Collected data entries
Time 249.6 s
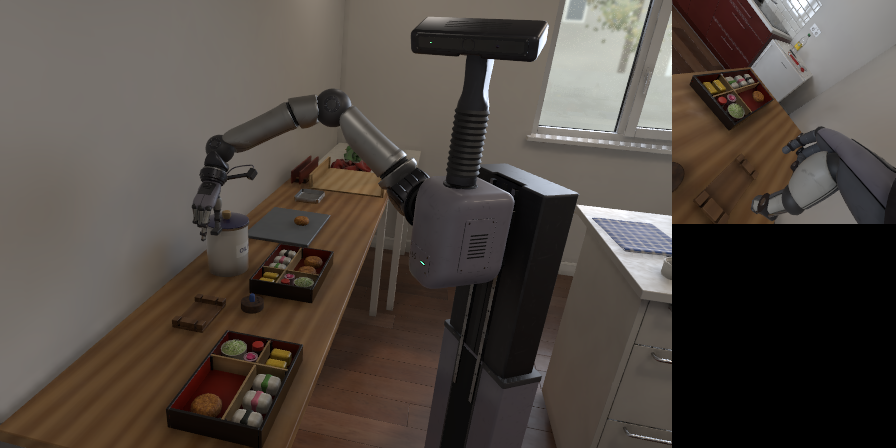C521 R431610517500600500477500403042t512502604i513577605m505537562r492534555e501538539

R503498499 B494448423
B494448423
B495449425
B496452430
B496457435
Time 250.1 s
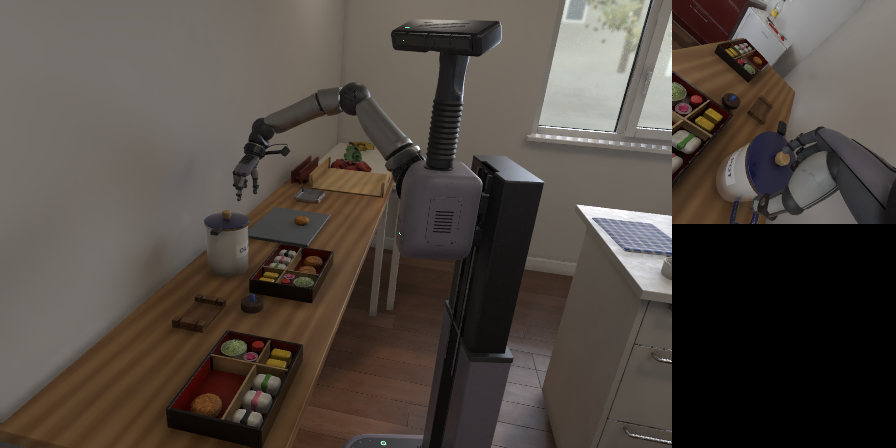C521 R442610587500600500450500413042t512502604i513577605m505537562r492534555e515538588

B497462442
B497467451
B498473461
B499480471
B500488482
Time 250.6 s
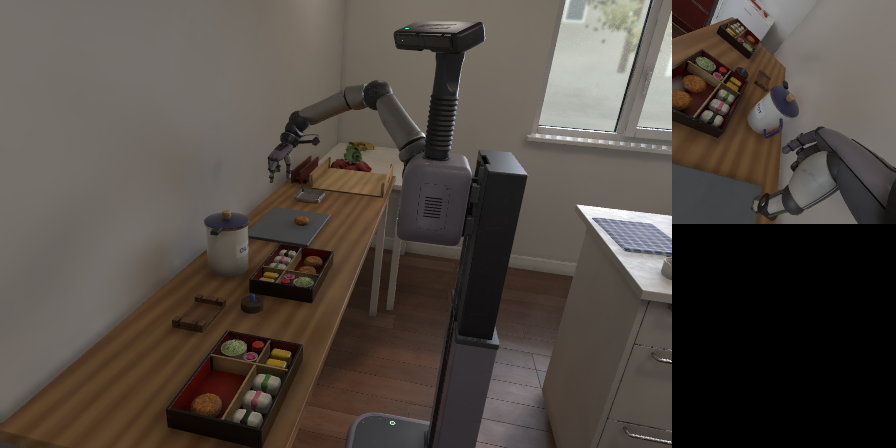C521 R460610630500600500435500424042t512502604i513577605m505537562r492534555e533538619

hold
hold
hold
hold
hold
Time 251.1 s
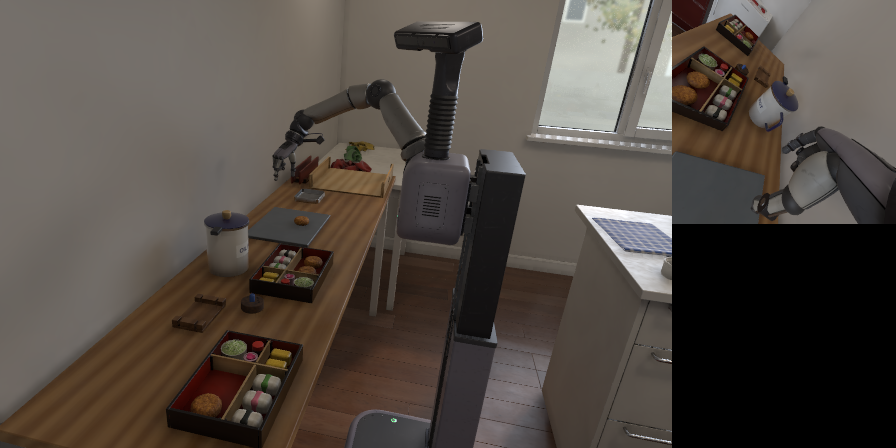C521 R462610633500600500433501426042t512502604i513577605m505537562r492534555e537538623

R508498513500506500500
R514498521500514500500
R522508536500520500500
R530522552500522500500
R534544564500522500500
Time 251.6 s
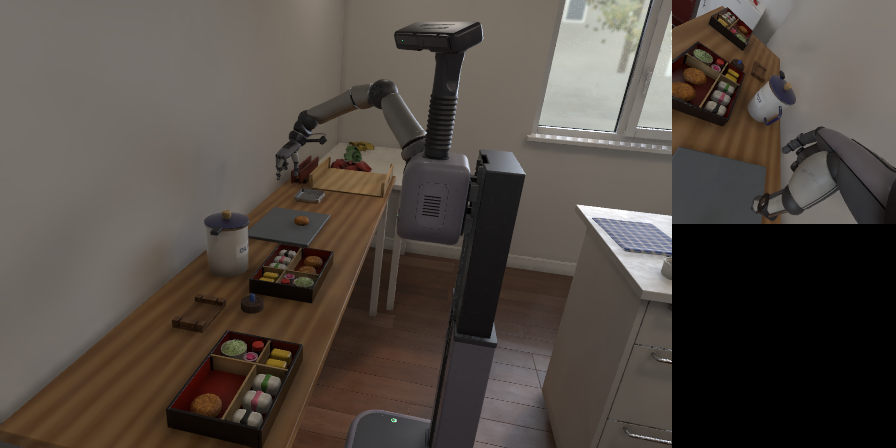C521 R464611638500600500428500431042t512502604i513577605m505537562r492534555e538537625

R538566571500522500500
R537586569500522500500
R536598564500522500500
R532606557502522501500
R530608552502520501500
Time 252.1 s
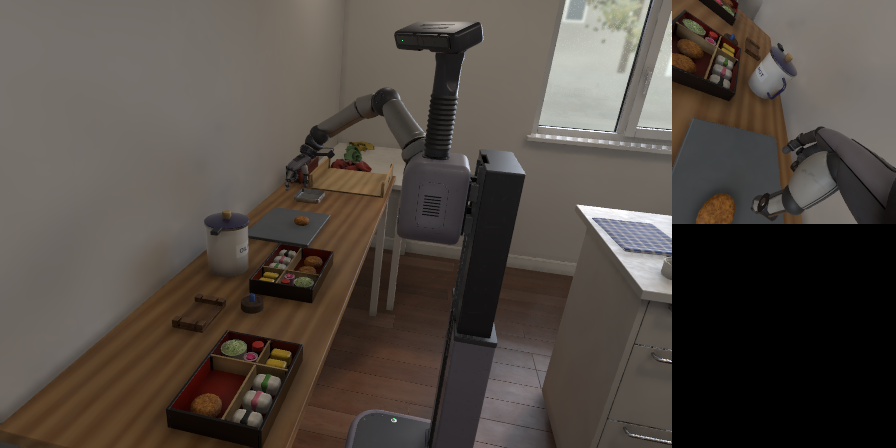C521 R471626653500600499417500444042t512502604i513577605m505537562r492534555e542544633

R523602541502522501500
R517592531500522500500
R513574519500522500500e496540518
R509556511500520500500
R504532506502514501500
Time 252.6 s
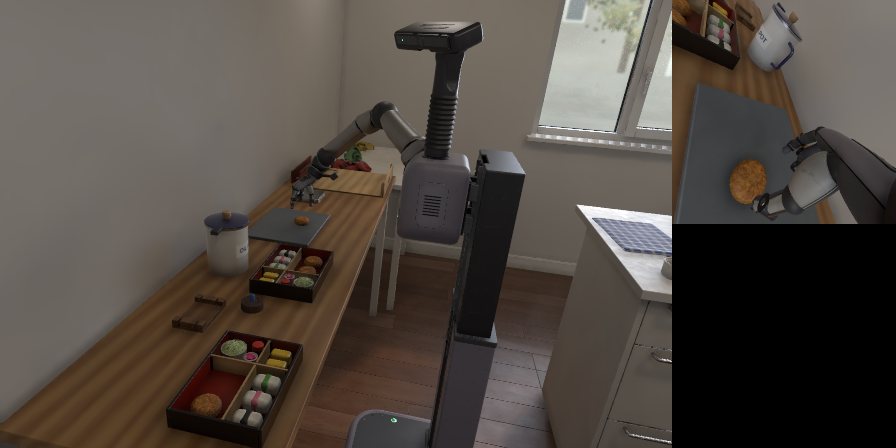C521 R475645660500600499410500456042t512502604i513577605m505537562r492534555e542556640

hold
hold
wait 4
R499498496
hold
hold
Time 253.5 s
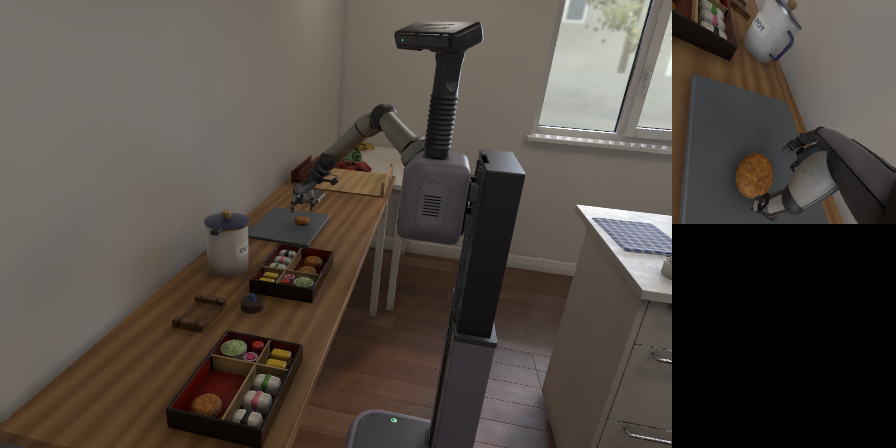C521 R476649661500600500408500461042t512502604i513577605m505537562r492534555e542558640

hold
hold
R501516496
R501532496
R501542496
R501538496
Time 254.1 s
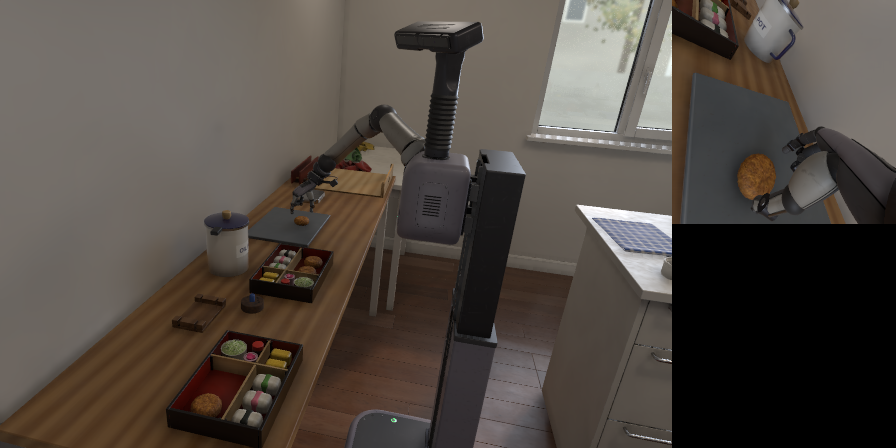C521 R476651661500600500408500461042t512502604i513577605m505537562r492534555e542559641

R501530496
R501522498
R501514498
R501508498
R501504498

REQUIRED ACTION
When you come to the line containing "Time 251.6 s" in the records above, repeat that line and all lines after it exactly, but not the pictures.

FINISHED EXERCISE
Time 251.6 s
C521 R464611638500600500428500431042t512502604i513577605m505537562r492534555e538537625

R538566571500522500500
R537586569500522500500
R536598564500522500500
R532606557502522501500
R530608552502520501500
Time 252.1 s
C521 R471626653500600499417500444042t512502604i513577605m505537562r492534555e542544633

R523602541502522501500
R517592531500522500500
R513574519500522500500e496540518
R509556511500520500500
R504532506502514501500
Time 252.6 s
C521 R475645660500600499410500456042t512502604i513577605m505537562r492534555e542556640

hold
hold
wait 4
R499498496
hold
hold
Time 253.5 s
C521 R476649661500600500408500461042t512502604i513577605m505537562r492534555e542558640

hold
hold
R501516496
R501532496
R501542496
R501538496
Time 254.1 s
C521 R476651661500600500408500461042t512502604i513577605m505537562r492534555e542559641

R501530496
R501522498
R501514498
R501508498
R501504498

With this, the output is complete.